Drag racing is and always has been a sport of numbers. And not the numbers in the round wins or races entered stat books, but the numbers on the scoreboards. Despite the harping from race fans that close racing is priority one, in the weeks, years, and decades later, it’s the crushing performances and the world records that everyone remembers.
With the recent race weekend in Topeka and the chatter about the barrier-busting marks reached there in 1993 by Chuck Etchells and Jim Epler, it got us to thinking how the 1000′ era nitro cars stack up to the performances recorded prior to the move to the shorter distance spawned by the sad and unfortunate loss of Scott Kalitta in 2008. While the decades-old quarter mile speed and elapsed time standards are no longer there for comparison, whether the Top Fuel Dragsters and Funny Cars have actually gotten quicker and faster is an interesting question.
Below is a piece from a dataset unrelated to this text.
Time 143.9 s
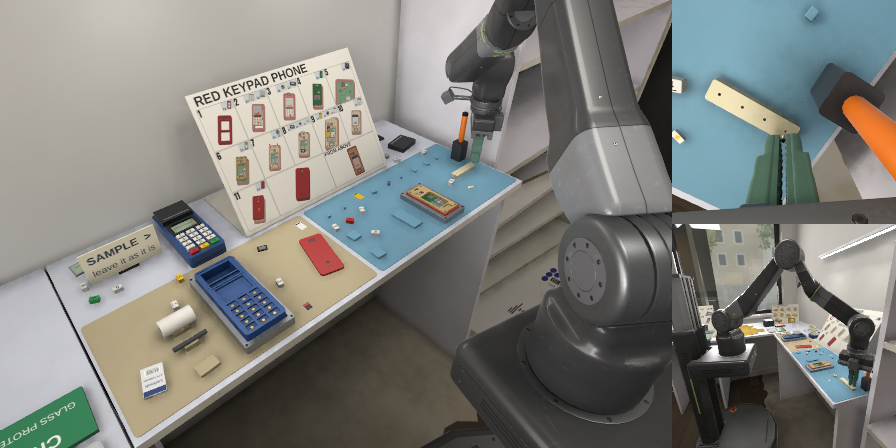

At the 2004 running of the Route 66 Nationals in Joliet, Doug Kalitta used a quickest-ever 4.420 at 328.22 mph and a 3.758 1000′ clocking to down Brandon Bernstein for the event crown. Two years later, in a single pass that will forever live in drag racing infamy and has been appropriately named “the run,” Tony Schumacher and his U.S. Army dragster collected the 2006 Top Fuel championship on the final run of the season in Pomona with a national record-setting 4.428 at 327.98 mph. At the 1000′ marker, his Alan Johnson-tuned mount clocked a blazing 3.759 seconds.
The current 1000′ Top Fuel national record is 3.770 held by Larry Dixon recorded earlier this year in Pomona. However, Cory McClenathan holds the honor of the quickest 1000′ lap to date – even quicker than the performance laid down by Kalitta and Schumacher – at 3.752 set at last years’ NHRA Supernationals in Englishtown.
On the Funny Car side of the coin, the flopper contingent had a field day that may never be equaled at the 2007 Checker Schucks and Kragen Nationals in Phoenix, where Robert Hight recorded the quickest pass in history at 4.636 seconds at 327.74 mph, posting an incredible 3.955 at the 1000′ blocks.
Since moving to the 1000′ distance, the Funny Cars have yet to even tickle that mark by Hight or the other 3.9-second clockings set during and prior to 2008. At present, the NHRA Funny Car national record is a scant 4.011 held by Don Schumacher racing team driver Matt Hagan and set last fall in Reading. That run, however, is still short of the 4.005 set by Hight at the NHRA Virginia Nationals in Richmond that remains the quickest lap in the 1000′ era.